The report noted that the products in the company's "Crunch Corner" line contain between 21 and 30 grams of sugar.

"For a young child these products can contain almost enough sugar to take them close to their daily recommended sugar intake. For adults they commonly have enough to take them over the halfway mark," the BBC report said.

Mller, which calls its high-sugar offerings "dessert yogurt," doesn't suggest we eat Crunch Corner at every meal, but says it can be part of a "varied and balanced diet." But health-food crusaders say the bigger problem is advertising that makes us want more of the foods we should eat the least.

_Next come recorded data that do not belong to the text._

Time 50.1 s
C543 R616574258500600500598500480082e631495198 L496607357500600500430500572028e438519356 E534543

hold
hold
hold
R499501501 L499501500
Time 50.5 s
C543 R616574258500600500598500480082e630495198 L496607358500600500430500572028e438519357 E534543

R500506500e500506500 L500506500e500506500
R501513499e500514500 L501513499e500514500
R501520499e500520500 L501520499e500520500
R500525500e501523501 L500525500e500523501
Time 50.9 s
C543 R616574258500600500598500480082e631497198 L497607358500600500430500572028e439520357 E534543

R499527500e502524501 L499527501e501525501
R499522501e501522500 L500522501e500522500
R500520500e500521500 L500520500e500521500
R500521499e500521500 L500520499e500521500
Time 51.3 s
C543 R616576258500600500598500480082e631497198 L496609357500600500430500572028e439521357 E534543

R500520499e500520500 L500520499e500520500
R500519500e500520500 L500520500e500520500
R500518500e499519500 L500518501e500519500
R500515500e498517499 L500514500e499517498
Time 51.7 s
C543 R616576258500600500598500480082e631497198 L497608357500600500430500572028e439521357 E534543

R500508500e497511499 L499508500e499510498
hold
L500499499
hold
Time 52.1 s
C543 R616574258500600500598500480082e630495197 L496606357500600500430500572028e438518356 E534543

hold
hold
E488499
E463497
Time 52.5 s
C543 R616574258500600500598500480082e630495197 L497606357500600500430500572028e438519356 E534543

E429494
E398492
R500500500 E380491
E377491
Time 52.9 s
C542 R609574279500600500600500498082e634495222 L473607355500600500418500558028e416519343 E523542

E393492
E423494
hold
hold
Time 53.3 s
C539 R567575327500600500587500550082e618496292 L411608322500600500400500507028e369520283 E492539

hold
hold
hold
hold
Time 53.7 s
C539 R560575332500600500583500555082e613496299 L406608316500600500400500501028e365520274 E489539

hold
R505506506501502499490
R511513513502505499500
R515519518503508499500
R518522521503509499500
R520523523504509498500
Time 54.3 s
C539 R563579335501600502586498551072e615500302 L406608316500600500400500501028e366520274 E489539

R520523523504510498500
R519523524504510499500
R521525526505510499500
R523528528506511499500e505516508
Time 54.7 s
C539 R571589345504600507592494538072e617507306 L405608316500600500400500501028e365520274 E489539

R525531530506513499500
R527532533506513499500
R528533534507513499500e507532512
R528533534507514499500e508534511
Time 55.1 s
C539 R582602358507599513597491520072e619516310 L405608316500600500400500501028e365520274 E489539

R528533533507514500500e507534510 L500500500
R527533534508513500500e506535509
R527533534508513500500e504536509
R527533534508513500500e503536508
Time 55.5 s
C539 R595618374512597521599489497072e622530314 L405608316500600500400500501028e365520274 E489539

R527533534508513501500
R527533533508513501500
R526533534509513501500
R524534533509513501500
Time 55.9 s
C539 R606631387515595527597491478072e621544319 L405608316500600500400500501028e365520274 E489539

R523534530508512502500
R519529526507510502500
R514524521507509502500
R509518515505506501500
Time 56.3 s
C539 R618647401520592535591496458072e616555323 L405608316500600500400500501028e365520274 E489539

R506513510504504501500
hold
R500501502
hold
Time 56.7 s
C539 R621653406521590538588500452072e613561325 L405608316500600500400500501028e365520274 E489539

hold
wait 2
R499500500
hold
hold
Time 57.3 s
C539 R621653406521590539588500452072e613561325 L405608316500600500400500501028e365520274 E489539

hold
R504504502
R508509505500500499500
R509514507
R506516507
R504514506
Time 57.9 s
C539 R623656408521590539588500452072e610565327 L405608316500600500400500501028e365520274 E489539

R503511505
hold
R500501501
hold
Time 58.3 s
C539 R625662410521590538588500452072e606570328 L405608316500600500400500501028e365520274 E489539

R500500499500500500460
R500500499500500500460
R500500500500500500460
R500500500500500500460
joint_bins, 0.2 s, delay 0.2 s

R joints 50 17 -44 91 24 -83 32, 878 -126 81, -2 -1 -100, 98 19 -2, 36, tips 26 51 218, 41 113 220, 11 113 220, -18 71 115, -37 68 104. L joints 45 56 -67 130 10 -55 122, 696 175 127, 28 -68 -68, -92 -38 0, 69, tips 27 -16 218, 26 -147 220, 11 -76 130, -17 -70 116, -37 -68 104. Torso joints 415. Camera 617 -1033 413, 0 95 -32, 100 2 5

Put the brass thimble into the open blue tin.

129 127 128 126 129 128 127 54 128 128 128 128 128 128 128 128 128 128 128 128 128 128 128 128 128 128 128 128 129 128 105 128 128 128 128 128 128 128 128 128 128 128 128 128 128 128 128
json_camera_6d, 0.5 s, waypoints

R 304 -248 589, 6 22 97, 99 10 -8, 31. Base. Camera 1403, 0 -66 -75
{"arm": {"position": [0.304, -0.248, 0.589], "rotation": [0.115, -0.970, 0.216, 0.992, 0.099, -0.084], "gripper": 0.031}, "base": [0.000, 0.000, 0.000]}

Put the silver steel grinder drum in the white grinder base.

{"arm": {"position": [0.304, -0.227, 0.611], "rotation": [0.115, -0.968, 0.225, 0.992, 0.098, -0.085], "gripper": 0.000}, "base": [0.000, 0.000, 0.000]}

"Some 58 percent of advertising spent is on confectionery and convenience food, compared to only 3 percent on fruit, vegetables and pasta" (in the U.K.), Triggle wrote. This helps create the "obesogenic environment" that contributes to weight gain and encourages sedentary behavior.

Some people believe a sugar tax will help solve the problem, both in the U.K. and in the U.S. But sometimes all a family needs is a reminder to check the labels before loading the shopping cart with yogurt.

The USDA says sugar should make up no more than 10 percent of our daily calories meaning no more than 12 teaspoons a day if you eat 2,000 calories. (Four grams of sugar, by the way, is roughly equivalent to one teaspoon.)

Of course, some of the sugar in yogurt is natural and comes from milk. It's the added sugars that are the problem, registered dietician Ellie Krieger writes in The Washington Post, which means we should probably pass on the ones that have candy and cookie pieces to sprinkle on top.

She says we should eat both thickened yogurt (like Greek or Icelandic Skyr) and regular yogurt, and she recommends buying nonfat or reduced-fat varieties, then adding healthy fats such as nuts or nut butter, and maybe a little fresh fruit.

"Second, because calorie for calorie, refined sugar appears to be worse for your health than saturated fat, if faced with a choice between a sugary nonfat yogurt and an unsweetened full-fat option, go for the latter," Krieger says.